For those who don't know anything about Tansley - which included me before today - it is 1.5 miles east of Matlock. It is recorded in the Doomsday Book of 1086 as Tanslege. Tan means a branch of a valley. Lega/leah means a wood/glade. So Tansley is the wooded glade in the branch of a valley
We climbed out of Tansley to Riber Castle ...
... a well known local landmark some 600 feet above the River Derwent. It's a 'pseudo castle', complete with four turreted corner towers and entrance block. It was built in 1863 as a private residence by the local textile entrepreneur, John Smedley (who also built Smedley's Hydro).

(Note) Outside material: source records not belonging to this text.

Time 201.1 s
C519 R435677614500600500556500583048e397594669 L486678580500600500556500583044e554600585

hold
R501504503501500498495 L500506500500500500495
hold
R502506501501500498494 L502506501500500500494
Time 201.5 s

In 1892, the castle was bought for use as a school. During the Second World War, Riber became a food store and it then passed into the hands of Matlock Urban District Council. Over the years, the building deteriorated, but in 1963, the Hallam family established the Riber Wildlife Park there, which closed in 2000.
From here we had a splendid view of Matlock Town's pitch - they were to play FC United of Manchester in an Evostik Premier Division game later in the day. Little did we know that Matlock would win 2-1 in front of one of their largest crowds of the season - 1,319.

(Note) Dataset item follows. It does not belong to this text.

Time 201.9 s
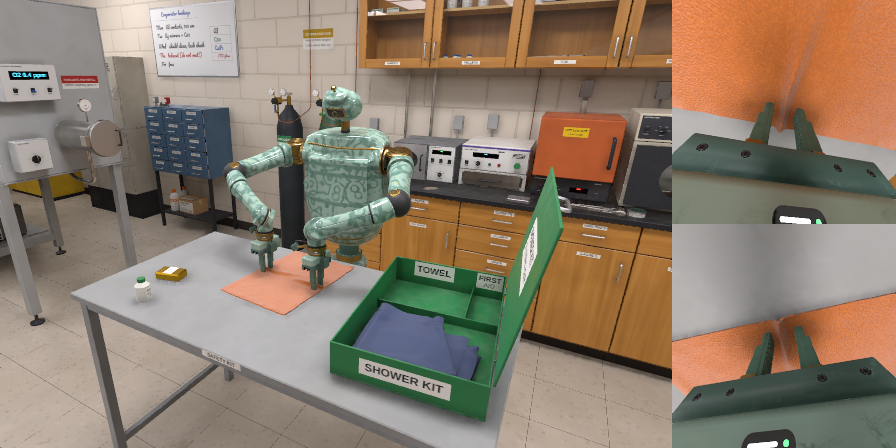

We then descended for a while before climbing High Tor. This is a lofty limestone crag which towers over Matlock Bath. It is reputed to be the last place in England where eagles nested. In 1879 the Matlock and High Tor Recreation Company leased the grounds from the Arkwright family and reopened the grounds in 1880 complete with new entrance from Matlock Bath and a refreshment building on the summit.
Although the grounds were bought by Matlock Urban District Council in 1924, the Matlock and High Tor Recreation Company stewardship of the High Tor Grounds continued until 1975 when the District Council took over the management and maintenance.
The
view from the summit area of the tor is very impressive, all the more so
because the cliff edge is totally unfenced and even those with a head for
heights are likely to find the drop unnerving. There is an excellent view of
Matlock Bath and the Heights of Abraham on the opposite hill.
For those with strong nerves - and we did have two such people with us today - a narrow walkway called 'Giddy Ledge'
winds around a section of the cliff and even though this is not the highest
buttress of the tor, the situation is impressive.
Since first opening its gates to visitors in 1780 the Heights of Abraham has remained one of the Peak District's most popular destinations. Originally the Heights of Abraham was reached on foot and required visitors to scale the steep slopes of Masson Hill. Since 1984 a visit begins with a journey on Britain"s first alpine style cable car system. Rising from the valley floor, the observation cars transport you in comfort and safety and allow stunning views of the Derwent Valley and surrounding Peak District.
We then walked down, past these bones, to Matlock Bath
The Peak District Mining Museum is situated in The Pavilion at the centre of Matlock Bath. This former dance floor has been completely renovated and converted to provide a setting for the relics of the Peak District's oldest industry.
In Matlock we came across this (now) rare VR Post Box. It is at the former post office on the corner of Matlock Green and Lime Tree Road.
On our way back to Tansley we took a short detour to visit this gem of place.
The Lumsdale Valley is a small wooded gorge of outstanding natural beauty tucked away high above Matlock. Lumsdale is one of the best examples of a water-powered industrial archaeological site in Great Britain.
In the part of the valley owned by the Arkwright Society at least seven mills remain, including a bleach works, all of which were powered by water from the Bentley Brook. By the 1600s there was at least one mill in operation, yet it was not until the late 18th century that the demand for water power reached its height.
The mills were put to various uses including cotton spinning,
bleaching, and grinding corn, bone and minerals for paint manufacture.
Cottages, situated near one of the Valley’s ponds, were created from a single
building which once housed two lead cupolas with a counting house and smithy on
the other side of the track. Industrial use of the site continued until the
1930s.
In 1939 it was purchased by Marjorie Mills whose passion for Lumsdale
ensured its survival. Despite many offers for the building stone she refused to
permit demolition of the mill structures, preferring to keep them as they were,
surrounded by trees and undergrowth, offering a home to a wide variety of
wildlife.
However, by 1976 she had recognised that she could not protect and
manage her property single-handed. The buildings near the road were in danger
of falling onto the highway; the dams which once retained the mill ponds had
either to be pulled down or repaired; and these issues now had to be considered
against a background of an increasing awareness of the archaeological
significance of Lumsdale’s derelict mills and water courses.